Информационное сопротивление

Kathryn_weiss

Donald Trump, defending his peculiar admiration of Vladimir Putin, has declared as though it were his own idea, “Wouldn’t it be nice if actually got along, as an example, with Russia?” In fact, it has been nice – for the United States and for Russia, and it has happened many times over the last 30 years. 

 

There is no structural reason why Russia and the U.S. cannot get along. The problem is the Russian leader.

The United States and the Soviet Union under Mikhail Gorbachev signed the most sweeping arms reduction agreements in history. Under Russia’s first president, Boris Yeltsin, Russia entered the Group of 8 with American support and joined peacekeeping forces in Kosovo, while the United States supplied aid to the Russian economy. When Yeltsin’s successor Vladimir Putin came into office in 2000, the relationship between Russia and the United States continued to be relatively close, although relations soured over NATO expansion and the invasion of Iraq.

Still, in his first administration, Putin was the first foreign leader to express condolences to President George W. Bush after the Sept. 11 attacks, and vowed to help the United States in its war on terrorism. Under Putin’s successor (and then predecessor), Dmitri Medvedev, and the tenure of Hillary Clinton as secretary of state, a “reset” in relations resulted in the New Start Treaty, further reducing nuclear weapons, and on the Northern Distribution Network, which enabled supplies to flow through Russia into Afghanistan for U.S. efforts there, and the American support of Russia’s entry into the World Trade Organization.

But when Putin returned to the presidency in 2012, cooperation with the U.S. ended. It was not the U.S. that declared game over, it was Trump’s friend.

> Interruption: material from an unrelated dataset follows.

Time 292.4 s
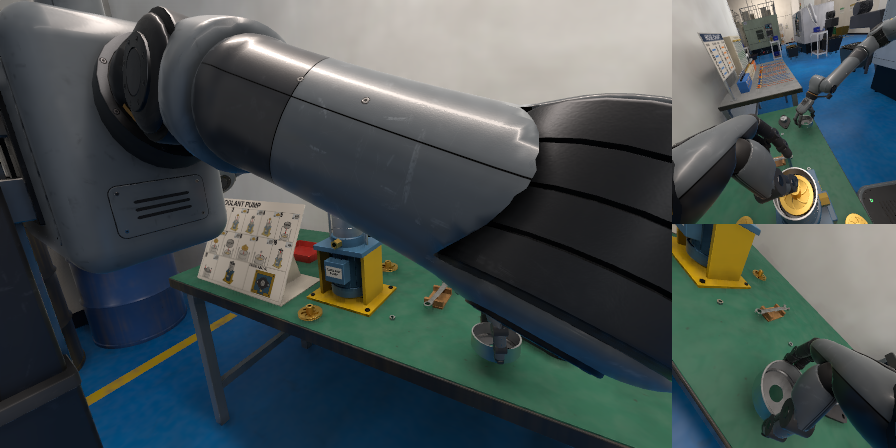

As the long history of cooperation demonstrates, there is no structural reason Russia and the U.S. cannot get along. They have and did for over 30 years. It was Putin’s offer of asylum to rogue U.S. security contractor Edward Snowden in 2013, followed by his unanticipated demand that the U.S. Agency for International Development leave Russia the same year, harassment of the U.S. ambassador and other embassy officials since, and finally his seizure of Crimea in Ukraine in 2014 and support of a low boil conflict in eastern Ukraine that ended cooperation. The next U.S. president will inherit not a “Russia problem” but a Putin problem, which makes Trump’s position not only odd, but dangerous.